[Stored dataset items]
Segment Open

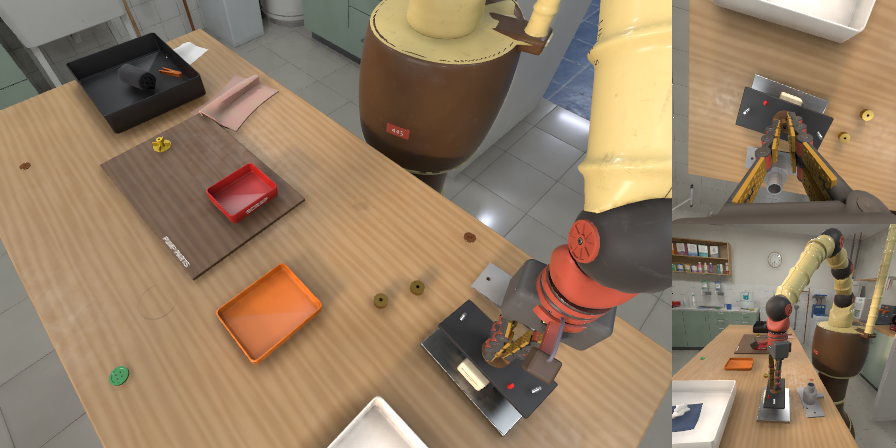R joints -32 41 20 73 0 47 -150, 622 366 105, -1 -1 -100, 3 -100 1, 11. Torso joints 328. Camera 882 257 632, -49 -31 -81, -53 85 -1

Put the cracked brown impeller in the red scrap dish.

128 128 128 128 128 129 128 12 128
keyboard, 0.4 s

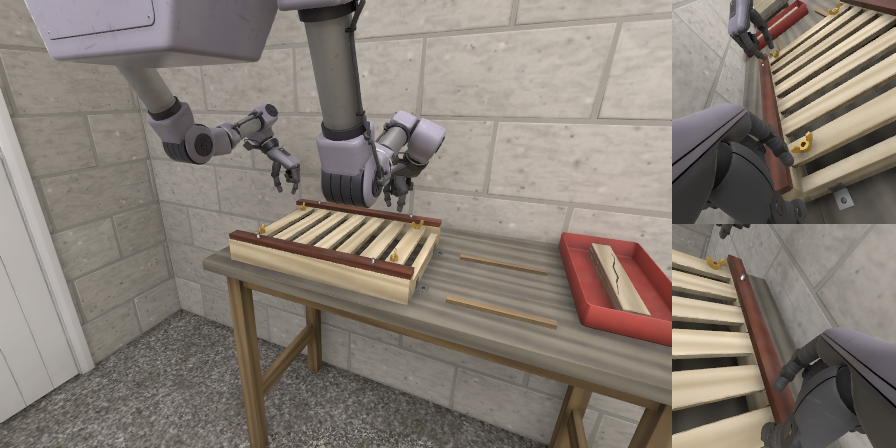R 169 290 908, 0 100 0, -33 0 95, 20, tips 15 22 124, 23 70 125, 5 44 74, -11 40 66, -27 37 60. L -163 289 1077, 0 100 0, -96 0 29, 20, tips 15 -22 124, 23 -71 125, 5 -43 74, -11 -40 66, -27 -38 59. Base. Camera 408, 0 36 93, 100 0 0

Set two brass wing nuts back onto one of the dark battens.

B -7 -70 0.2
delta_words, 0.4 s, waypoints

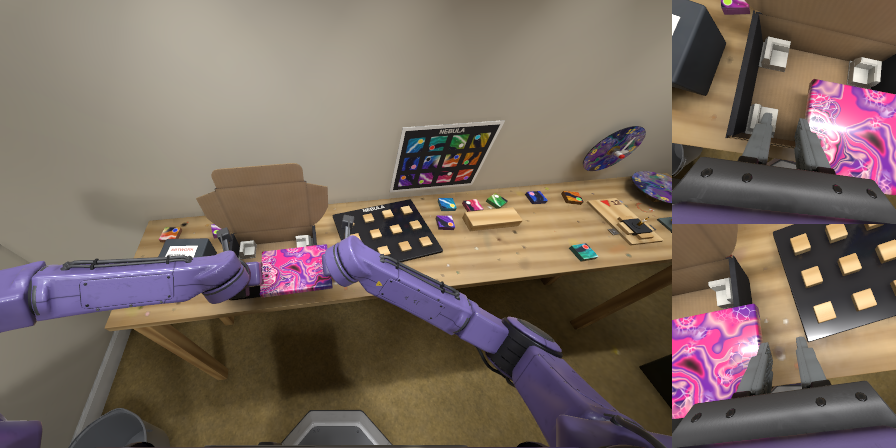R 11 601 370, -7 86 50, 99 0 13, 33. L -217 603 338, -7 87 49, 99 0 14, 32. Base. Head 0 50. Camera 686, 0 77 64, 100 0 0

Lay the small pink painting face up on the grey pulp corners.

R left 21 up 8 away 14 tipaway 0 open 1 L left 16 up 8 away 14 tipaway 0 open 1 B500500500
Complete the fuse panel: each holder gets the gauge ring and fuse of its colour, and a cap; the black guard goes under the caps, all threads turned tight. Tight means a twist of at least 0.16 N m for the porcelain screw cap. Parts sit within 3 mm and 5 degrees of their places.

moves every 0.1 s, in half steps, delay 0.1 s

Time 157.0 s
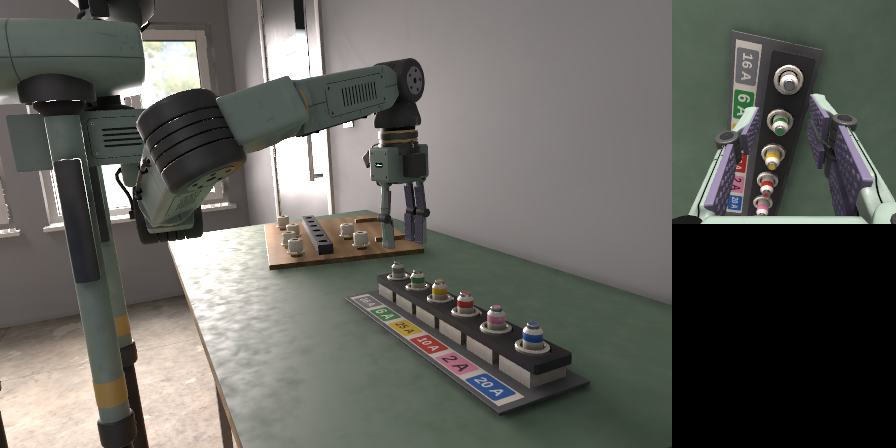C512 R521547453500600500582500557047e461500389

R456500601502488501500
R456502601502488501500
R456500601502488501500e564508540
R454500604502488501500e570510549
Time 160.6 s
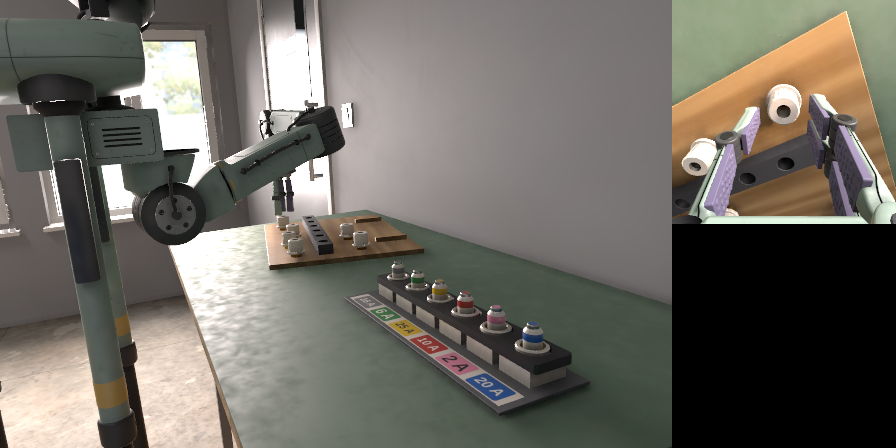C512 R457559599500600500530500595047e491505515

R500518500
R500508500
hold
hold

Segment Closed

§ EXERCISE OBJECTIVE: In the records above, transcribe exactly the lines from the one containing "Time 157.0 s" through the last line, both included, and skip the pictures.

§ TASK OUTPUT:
Time 157.0 s
C512 R521547453500600500582500557047e461500389

R456500601502488501500
R456502601502488501500
R456500601502488501500e564508540
R454500604502488501500e570510549
Time 160.6 s
C512 R457559599500600500530500595047e491505515

R500518500
R500508500
hold
hold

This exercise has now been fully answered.